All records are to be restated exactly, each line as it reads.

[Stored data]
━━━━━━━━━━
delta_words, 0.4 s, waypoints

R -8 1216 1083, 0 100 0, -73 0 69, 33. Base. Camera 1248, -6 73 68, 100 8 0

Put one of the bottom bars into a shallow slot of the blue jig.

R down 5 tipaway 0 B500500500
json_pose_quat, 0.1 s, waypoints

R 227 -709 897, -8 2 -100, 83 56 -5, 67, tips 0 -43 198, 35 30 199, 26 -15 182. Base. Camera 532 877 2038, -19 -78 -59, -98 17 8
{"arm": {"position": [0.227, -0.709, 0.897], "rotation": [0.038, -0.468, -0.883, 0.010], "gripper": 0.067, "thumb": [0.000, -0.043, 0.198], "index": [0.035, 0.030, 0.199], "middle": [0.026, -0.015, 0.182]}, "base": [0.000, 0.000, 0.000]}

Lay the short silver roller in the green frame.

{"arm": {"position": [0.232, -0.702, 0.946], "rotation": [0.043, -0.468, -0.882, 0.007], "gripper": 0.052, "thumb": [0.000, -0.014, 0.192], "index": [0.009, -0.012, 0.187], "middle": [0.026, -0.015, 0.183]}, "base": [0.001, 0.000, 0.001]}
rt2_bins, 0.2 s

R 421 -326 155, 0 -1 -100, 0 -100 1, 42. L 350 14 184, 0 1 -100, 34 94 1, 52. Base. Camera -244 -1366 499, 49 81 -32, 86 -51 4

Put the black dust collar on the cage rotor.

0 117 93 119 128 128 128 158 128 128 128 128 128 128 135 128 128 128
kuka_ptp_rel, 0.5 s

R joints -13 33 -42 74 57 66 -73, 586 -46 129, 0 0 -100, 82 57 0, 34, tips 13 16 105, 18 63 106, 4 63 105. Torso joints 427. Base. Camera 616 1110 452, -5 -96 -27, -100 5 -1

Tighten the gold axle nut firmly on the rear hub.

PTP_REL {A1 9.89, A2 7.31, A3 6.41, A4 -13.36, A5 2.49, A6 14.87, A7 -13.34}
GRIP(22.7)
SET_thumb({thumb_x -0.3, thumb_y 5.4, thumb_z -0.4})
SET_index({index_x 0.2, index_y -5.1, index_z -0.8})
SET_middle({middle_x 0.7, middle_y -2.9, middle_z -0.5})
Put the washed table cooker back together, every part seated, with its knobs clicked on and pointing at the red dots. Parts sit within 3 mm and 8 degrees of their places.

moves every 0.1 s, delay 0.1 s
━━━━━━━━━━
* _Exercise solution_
delta_words, 0.4 s, waypoints

R -8 1216 1083, 0 100 0, -73 0 69, 33. Base. Camera 1248, -6 73 68, 100 8 0

Put one of the bottom bars into a shallow slot of the blue jig.

R down 5 tipaway 0 B500500500
json_pose_quat, 0.1 s, waypoints

R 227 -709 897, -8 2 -100, 83 56 -5, 67, tips 0 -43 198, 35 30 199, 26 -15 182. Base. Camera 532 877 2038, -19 -78 -59, -98 17 8
{"arm": {"position": [0.227, -0.709, 0.897], "rotation": [0.038, -0.468, -0.883, 0.010], "gripper": 0.067, "thumb": [0.000, -0.043, 0.198], "index": [0.035, 0.030, 0.199], "middle": [0.026, -0.015, 0.182]}, "base": [0.000, 0.000, 0.000]}

Lay the short silver roller in the green frame.

{"arm": {"position": [0.232, -0.702, 0.946], "rotation": [0.043, -0.468, -0.882, 0.007], "gripper": 0.052, "thumb": [0.000, -0.014, 0.192], "index": [0.009, -0.012, 0.187], "middle": [0.026, -0.015, 0.183]}, "base": [0.001, 0.000, 0.001]}
rt2_bins, 0.2 s

R 421 -326 155, 0 -1 -100, 0 -100 1, 42. L 350 14 184, 0 1 -100, 34 94 1, 52. Base. Camera -244 -1366 499, 49 81 -32, 86 -51 4

Put the black dust collar on the cage rotor.

0 117 93 119 128 128 128 158 128 128 128 128 128 128 135 128 128 128
kuka_ptp_rel, 0.5 s

R joints -13 33 -42 74 57 66 -73, 586 -46 129, 0 0 -100, 82 57 0, 34, tips 13 16 105, 18 63 106, 4 63 105. Torso joints 427. Base. Camera 616 1110 452, -5 -96 -27, -100 5 -1

Tighten the gold axle nut firmly on the rear hub.

PTP_REL {A1 9.89, A2 7.31, A3 6.41, A4 -13.36, A5 2.49, A6 14.87, A7 -13.34}
GRIP(22.7)
SET_thumb({thumb_x -0.3, thumb_y 5.4, thumb_z -0.4})
SET_index({index_x 0.2, index_y -5.1, index_z -0.8})
SET_middle({middle_x 0.7, middle_y -2.9, middle_z -0.5})
Put the washed table cooker back together, every part seated, with its knobs clicked on and pointing at the red dots. Parts sit within 3 mm and 8 degrees of their places.

moves every 0.1 s, delay 0.1 s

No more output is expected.